"His background offers the biggest clue to how he created his kitschy universe of pastel pastries and gloopy cherry pies. He came to art via illustration and animation, becoming an apprentice at Walt Disney Studios before going on to work as a cartoonist and motion picture animator. When you paint for a huge, mainstream audience, you get a firm grasp on directness and legibility, on how to get your ideas across immediately, like a cream pie to the face."
"Then in the 1950s he met Elaine and Willem de Kooning and a bunch of other abstract expressionists and hey presto, you've got a flavour combination that works: a background in art for a big audience, and a knowledge of modern, conceptual experimentation. Delicious. The earliest works here, from 1956, are of a butcher's counter and a pinball machine quintessential Thiebaud themes but the marks are thick and grubby. It's all dark, filthy, almost pushing towards abstraction."

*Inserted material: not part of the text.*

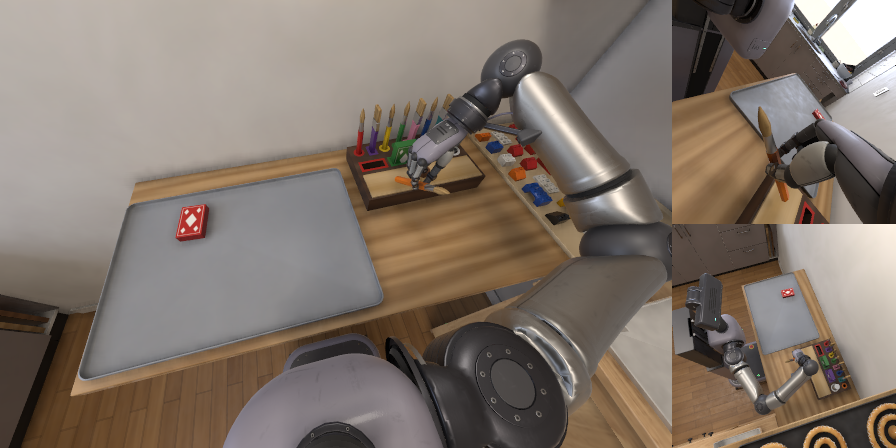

Wayne Thiebaud painted iconic cakes, sweets and gumball machines rendered as pastel pastries and glistening pies that tempt viewers with immediate sensory appeal. His imagery merges a background in illustration and animation with encounters from 1950s abstract expressionism to create legible, direct compositions informed by formal experimentation. The work updates the still-life tradition while probing mid-century American consumerism and mass production. Early 1956 pieces verge on muddy abstraction, but by the early 1960s his signature treatment—thick paint, vivid color, and clear forms—arrives. Exhibited in the first UK museum show at the Courtauld, the paintings balance kitsch allure with serious material engagement.